The absurdity washed over him, his earlier guesses about Albuquerque now confirmed by the system's cold precision. He adjusted the baseball cap he hadn't noticed wearing, its brim stiff and unfamiliar, and felt a spark of cautious hope. Okay, so I died—or something—and now I'm here with a cosmic edge.

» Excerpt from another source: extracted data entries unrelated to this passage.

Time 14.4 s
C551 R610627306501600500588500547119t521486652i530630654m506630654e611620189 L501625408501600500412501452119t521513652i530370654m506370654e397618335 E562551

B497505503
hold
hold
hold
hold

Not the afterlife I pictured. The system's directive—start small, stay invisible—was a lifeline in a world where one wrong move meant a bullet or a cell. He knew Walter and Jesse's RV was nearby, and his encyclopedic knowledge of the show was his advantage. But I'm not just a fan anymore. I'm a player, and I need to move fast.
The desert stretched endlessly, its silence broken only by the faint rustle of wind through the scrub. Alex started walking, the heat searing his neck, his sneakers crunching on gravel with each determined step. His throat was parched, his lips cracking, but he pressed on, driven by equal parts fear and exhilaration.

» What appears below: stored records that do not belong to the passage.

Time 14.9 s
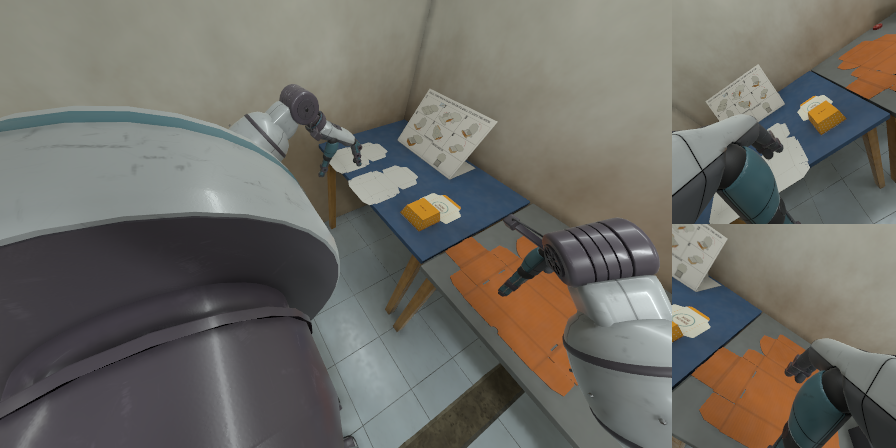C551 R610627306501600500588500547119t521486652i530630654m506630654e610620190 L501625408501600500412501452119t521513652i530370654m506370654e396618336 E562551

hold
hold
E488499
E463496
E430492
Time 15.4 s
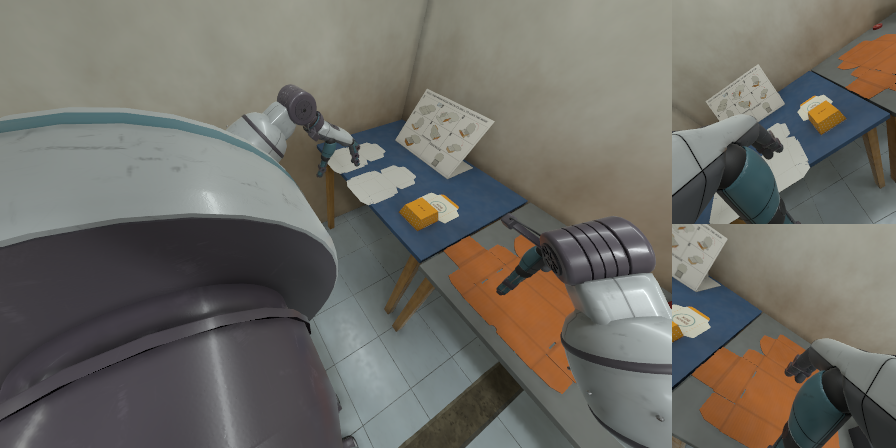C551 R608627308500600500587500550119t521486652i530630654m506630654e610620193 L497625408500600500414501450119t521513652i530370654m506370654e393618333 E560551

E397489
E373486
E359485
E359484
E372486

Find the RV, make a deal, don't die. Simple, right?
His fanboy knowledge guided him like a map, the Sandia Mountains' jagged silhouette a familiar backdrop from countless episodes. After nearly two hours, his t-shirt clinging to his sweat-soaked back, he crouched behind a jagged outcrop, the rock's rough edge biting into his palm, grounding him in the surreal moment.

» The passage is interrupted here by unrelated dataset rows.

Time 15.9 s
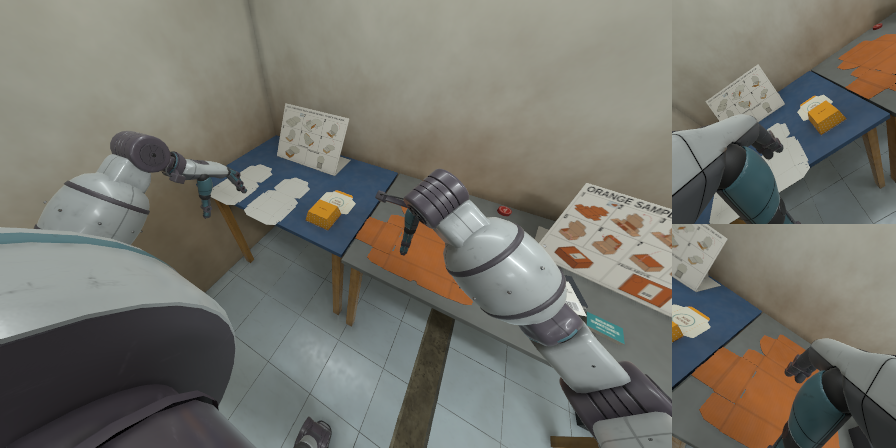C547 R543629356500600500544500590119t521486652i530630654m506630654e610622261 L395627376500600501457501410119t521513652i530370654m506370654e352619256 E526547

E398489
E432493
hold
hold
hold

There, a mile away, was the Fleetwood Bounder, Walter and Jesse's iconic RV, parked in a desolate patch of scrub. Its faded beige exterior gleamed dully, a beacon of ambition and chaos. The faint hum of a generator carried on the dry wind, and Alex's pulse quickened, a mix of excitement and dread. There it is. The start of Heisenberg's empire.
Walt's probably in there, sweating in his tighty-whities, measuring chemicals like a nerd. Jesse's pacing, swearing at a beaker. He stayed low, his eyes scanning for movement, his 1x perception sharp enough to catch the RV's slight sway in the breeze. High-purity meth. Perfect for system sales. No street, no trace, just profit.
He pulled a crumpled water bottle from his pocket, the plastic warm and half-empty, and took a slow sip. The lukewarm water tasted faintly of plastic, but the act steadied his nerves. Step one: don't get shot. Step two: find a shower.
Step three: be a noble crook without dying. His plan was forming: pose as a low-key buyer, keep it clean, avoid disrupting the timeline. He couldn't let Walter's rise or Jesse's survival veer off course. I'm a fan, not a saboteur. Gotta keep the show on track.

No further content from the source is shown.